I’m about to get upset about that when I remember why I’m needy and clingy in the first place and my throat gets tight.
Kyle. He’s gone.
Maybe forever.
I might never cuddle with him on the couch or watch him zoom down the slide in the backyard or take him for a Sunday walk in the park wearing his favorite sparkly pink bow tie ever again. He might end up on someone’s dinner plate this Thanksgiving and it will be all my fault.
I got too careless, too trusting. I should have remembered that he’s a very smart animal, but he’s still an animal and a slave to his instincts. If he heard a sexy lady turkey gobbling in the field behind the house, he would have been biologically compelled to try to go to her. He has no awareness of how dangerous the wild can be for a bird who’s used to being treated like a pet.
Even when I first adopted him, Kyle was having a hard time making it on his own. The vet said his cognitive abilities could have been negatively affected by all the toxic grain, or he simply might have grown so accustomed to an easy meal that he’d forgotten how to forage. Either way, the end result was the same.

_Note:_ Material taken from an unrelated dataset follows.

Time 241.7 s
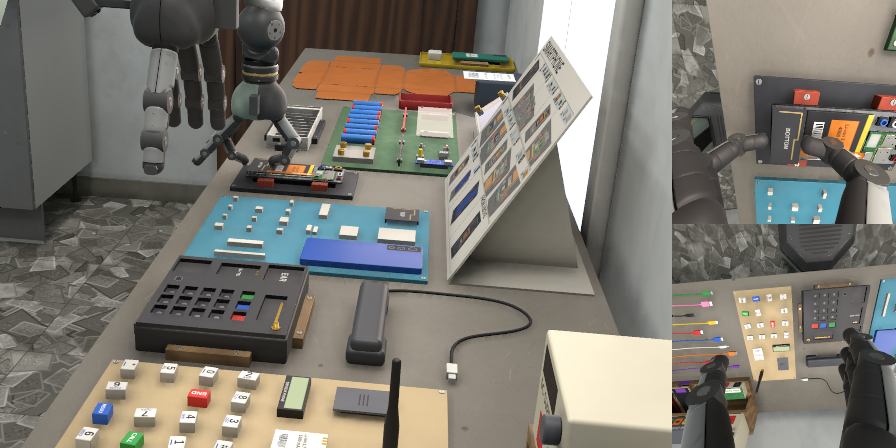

Kyle was failing to thrive. He’d dropped a lot of weight and had been on the losing end of at least one fight with a bigger, meaner turkey. He had ugly wounds on his neck and chest that I had to treat with salve for the entire first week I fostered him in the dorm.
The reason for the fighting, I later learned, was likely another male bird who was pissed about Kyle competing with him for mates, which didn’t surprise me for a second. Kyle is one horny customer. He practically pushed down the fence last spring, warbling his best mating song as he tried to get to the lady turkeys on the other side. If he encounters other turkeys while he’s out and about, he will try to score a girlfriend, and could end up getting killed for his trouble.
Basically, there’s nothing out there in the big bad world for him but death. I have to find him. I just have to. There’s not a moment to waste. There has to be something I can do to keep searching now, even if it is dark. Maybe I can troll Minnesota hunting websites and see where the locals are having luck with their turkey hunting this year.
I swing my legs over the side of the bed and down to the floor, yipping in surprise as my foot brushes something soft and warm. Heart racing, I glance down to see two glowing eyes peering up at me in the dark.
“Bella?” I ask in a sleep-rough voice, earning myself a soft chirp from the creature at my feet.
My lips curving despite my Kyle-induced sadness and stress, I reach over and flip on the light, revealing a blinking little skunk. “Hey there, cutie. How did you get in here? I know I closed and locked the door.”
She snuffles something that could be an admission of super-secret skunk witchcraft powers—or allergies—and jumps up to brace her front paws on my shin.
“You want to come find Christian with me?” I collect her from the floor, adding in a whisper as I start toward the still closed and locked door—she really is a little Houdini. “He has to be here somewhere. He wouldn’t leave you behind.”
But a brief walkabout reveals he’s done just that. There’s no Christian in the guest room, the kitchen, or living room, and a quick glance outside reveals his truck has vanished from the driveway.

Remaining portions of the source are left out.